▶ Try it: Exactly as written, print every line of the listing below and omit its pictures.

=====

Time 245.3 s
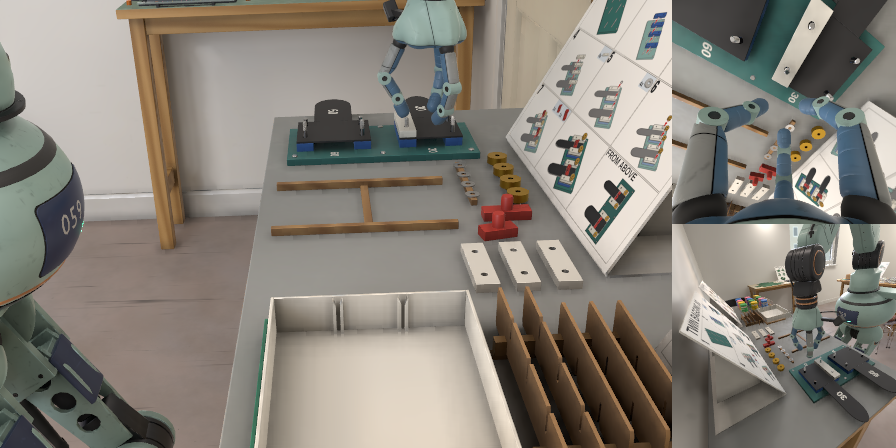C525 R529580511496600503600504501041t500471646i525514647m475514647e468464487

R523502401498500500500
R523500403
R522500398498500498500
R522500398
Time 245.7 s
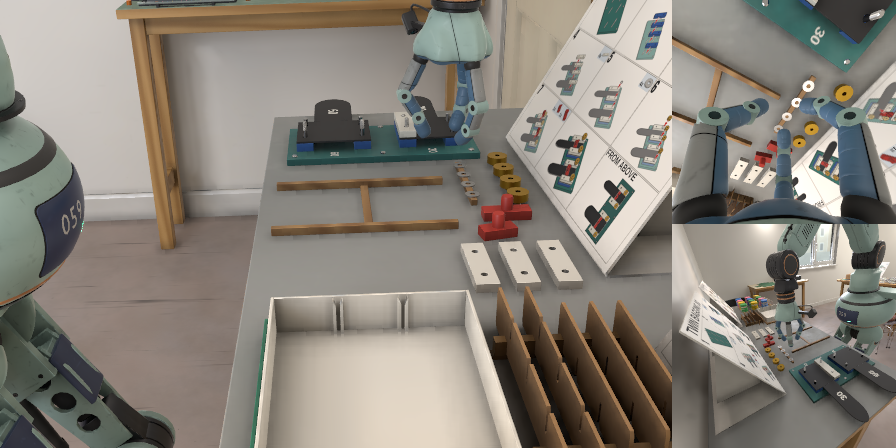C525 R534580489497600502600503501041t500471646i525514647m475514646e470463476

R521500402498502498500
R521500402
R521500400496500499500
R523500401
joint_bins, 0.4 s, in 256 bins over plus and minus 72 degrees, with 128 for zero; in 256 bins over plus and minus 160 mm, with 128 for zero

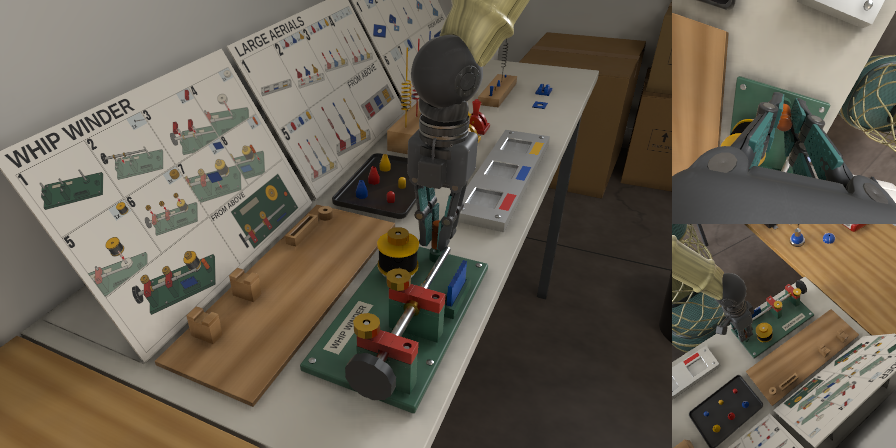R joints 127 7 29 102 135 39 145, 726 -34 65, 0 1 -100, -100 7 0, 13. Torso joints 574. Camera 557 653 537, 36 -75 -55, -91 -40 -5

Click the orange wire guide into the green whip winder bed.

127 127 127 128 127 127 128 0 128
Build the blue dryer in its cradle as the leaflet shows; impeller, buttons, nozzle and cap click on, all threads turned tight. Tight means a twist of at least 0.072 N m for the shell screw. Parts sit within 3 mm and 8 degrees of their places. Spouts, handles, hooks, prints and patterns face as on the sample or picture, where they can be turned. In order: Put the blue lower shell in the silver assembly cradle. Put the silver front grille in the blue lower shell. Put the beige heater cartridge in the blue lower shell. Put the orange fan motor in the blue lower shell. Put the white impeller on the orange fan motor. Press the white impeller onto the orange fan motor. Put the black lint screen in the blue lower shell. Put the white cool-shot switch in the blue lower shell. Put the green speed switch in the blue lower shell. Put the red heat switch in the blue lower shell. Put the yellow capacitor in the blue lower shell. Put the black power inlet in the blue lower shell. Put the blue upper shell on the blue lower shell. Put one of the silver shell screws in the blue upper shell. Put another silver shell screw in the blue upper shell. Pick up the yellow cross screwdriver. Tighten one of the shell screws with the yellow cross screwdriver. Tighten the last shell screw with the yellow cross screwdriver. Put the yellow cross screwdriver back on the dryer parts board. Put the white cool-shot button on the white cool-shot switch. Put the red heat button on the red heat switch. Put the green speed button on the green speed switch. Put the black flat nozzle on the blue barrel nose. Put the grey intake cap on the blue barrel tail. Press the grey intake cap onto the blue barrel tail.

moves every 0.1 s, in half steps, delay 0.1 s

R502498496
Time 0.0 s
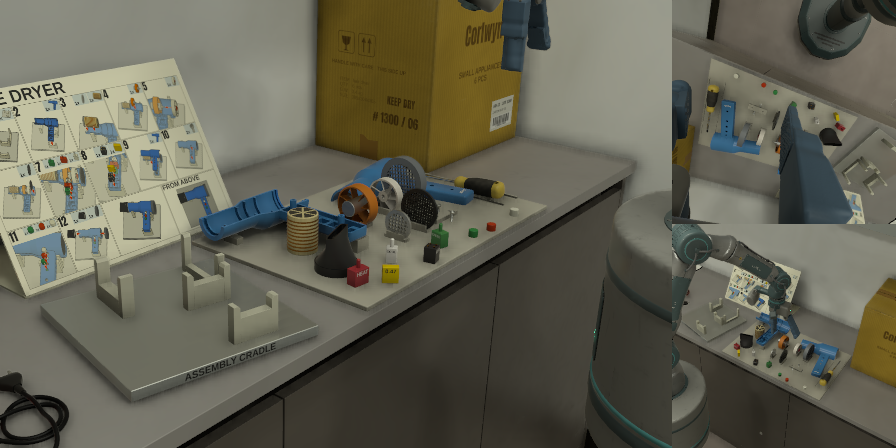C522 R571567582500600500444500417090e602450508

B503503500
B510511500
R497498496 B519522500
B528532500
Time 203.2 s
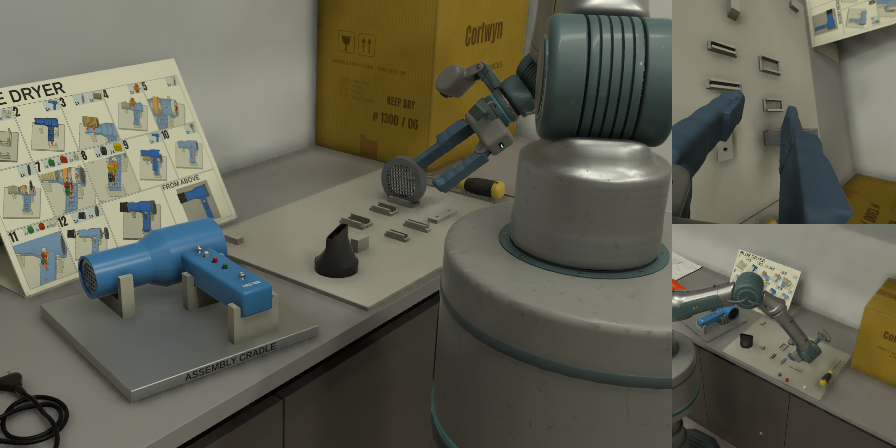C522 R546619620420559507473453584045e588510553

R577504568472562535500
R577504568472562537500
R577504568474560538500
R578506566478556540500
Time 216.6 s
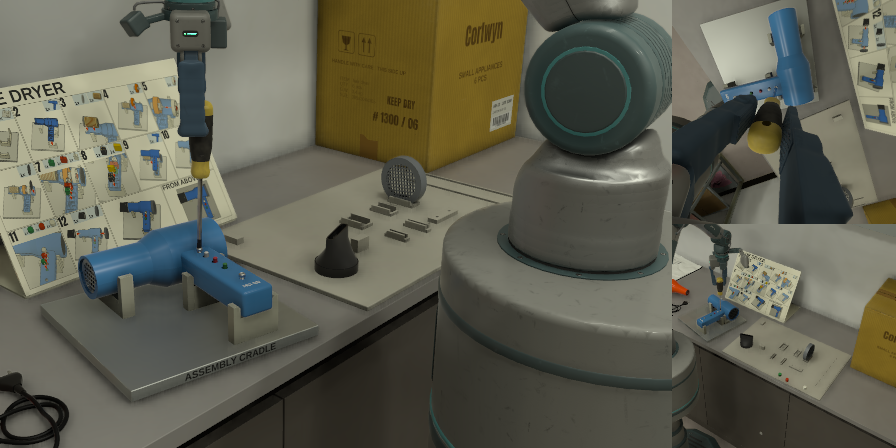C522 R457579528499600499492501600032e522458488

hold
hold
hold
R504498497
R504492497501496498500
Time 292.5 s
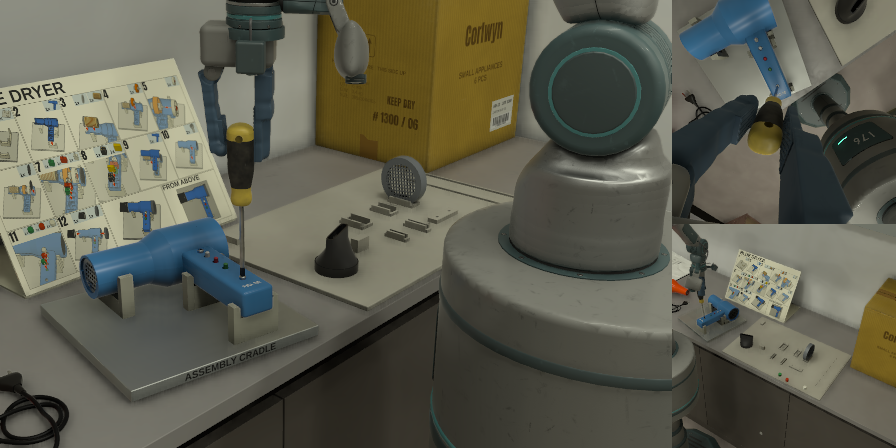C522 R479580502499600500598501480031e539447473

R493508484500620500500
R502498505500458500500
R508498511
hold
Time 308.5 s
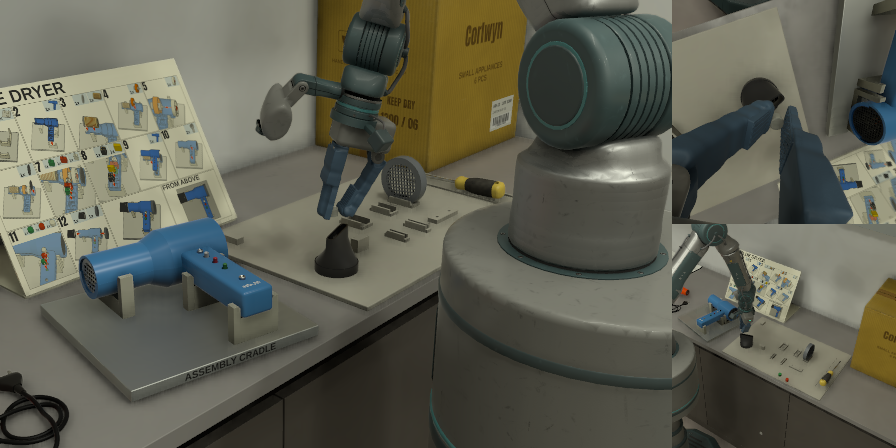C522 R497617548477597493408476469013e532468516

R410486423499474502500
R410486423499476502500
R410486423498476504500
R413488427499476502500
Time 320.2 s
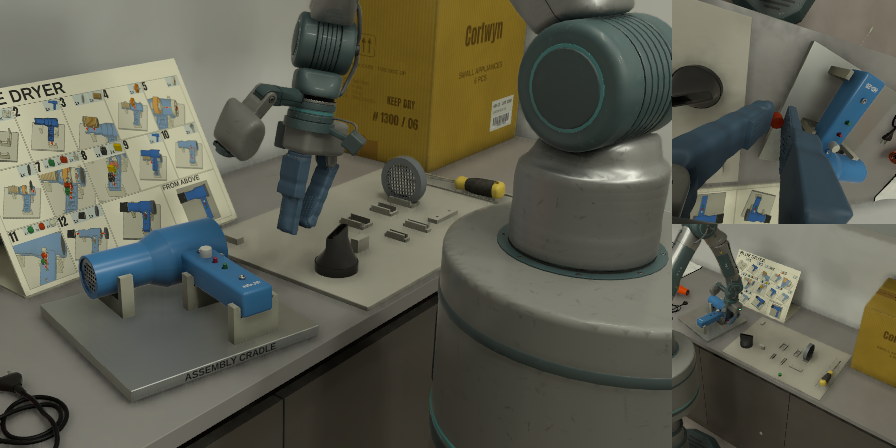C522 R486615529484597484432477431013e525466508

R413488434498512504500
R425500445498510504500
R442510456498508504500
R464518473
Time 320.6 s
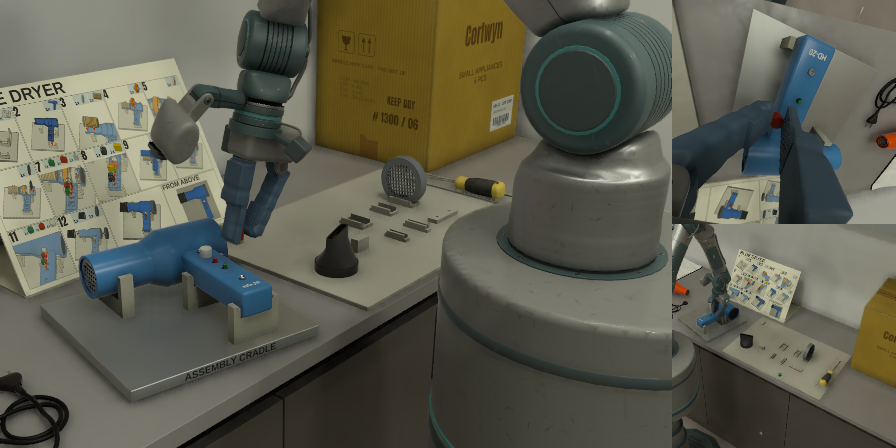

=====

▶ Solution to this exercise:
Time 245.3 s
C525 R529580511496600503600504501041t500471646i525514647m475514647e468464487

R523502401498500500500
R523500403
R522500398498500498500
R522500398
Time 245.7 s
C525 R534580489497600502600503501041t500471646i525514647m475514646e470463476

R521500402498502498500
R521500402
R521500400496500499500
R523500401
joint_bins, 0.4 s, in 256 bins over plus and minus 72 degrees, with 128 for zero; in 256 bins over plus and minus 160 mm, with 128 for zero

R joints 127 7 29 102 135 39 145, 726 -34 65, 0 1 -100, -100 7 0, 13. Torso joints 574. Camera 557 653 537, 36 -75 -55, -91 -40 -5

Click the orange wire guide into the green whip winder bed.

127 127 127 128 127 127 128 0 128
Build the blue dryer in its cradle as the leaflet shows; impeller, buttons, nozzle and cap click on, all threads turned tight. Tight means a twist of at least 0.072 N m for the shell screw. Parts sit within 3 mm and 8 degrees of their places. Spouts, handles, hooks, prints and patterns face as on the sample or picture, where they can be turned. In order: Put the blue lower shell in the silver assembly cradle. Put the silver front grille in the blue lower shell. Put the beige heater cartridge in the blue lower shell. Put the orange fan motor in the blue lower shell. Put the white impeller on the orange fan motor. Press the white impeller onto the orange fan motor. Put the black lint screen in the blue lower shell. Put the white cool-shot switch in the blue lower shell. Put the green speed switch in the blue lower shell. Put the red heat switch in the blue lower shell. Put the yellow capacitor in the blue lower shell. Put the black power inlet in the blue lower shell. Put the blue upper shell on the blue lower shell. Put one of the silver shell screws in the blue upper shell. Put another silver shell screw in the blue upper shell. Pick up the yellow cross screwdriver. Tighten one of the shell screws with the yellow cross screwdriver. Tighten the last shell screw with the yellow cross screwdriver. Put the yellow cross screwdriver back on the dryer parts board. Put the white cool-shot button on the white cool-shot switch. Put the red heat button on the red heat switch. Put the green speed button on the green speed switch. Put the black flat nozzle on the blue barrel nose. Put the grey intake cap on the blue barrel tail. Press the grey intake cap onto the blue barrel tail.

moves every 0.1 s, in half steps, delay 0.1 s

R502498496
Time 0.0 s
C522 R571567582500600500444500417090e602450508

B503503500
B510511500
R497498496 B519522500
B528532500
Time 203.2 s
C522 R546619620420559507473453584045e588510553

R577504568472562535500
R577504568472562537500
R577504568474560538500
R578506566478556540500
Time 216.6 s
C522 R457579528499600499492501600032e522458488

hold
hold
hold
R504498497
R504492497501496498500
Time 292.5 s
C522 R479580502499600500598501480031e539447473

R493508484500620500500
R502498505500458500500
R508498511
hold
Time 308.5 s
C522 R497617548477597493408476469013e532468516

R410486423499474502500
R410486423499476502500
R410486423498476504500
R413488427499476502500
Time 320.2 s
C522 R486615529484597484432477431013e525466508

R413488434498512504500
R425500445498510504500
R442510456498508504500
R464518473
Time 320.6 s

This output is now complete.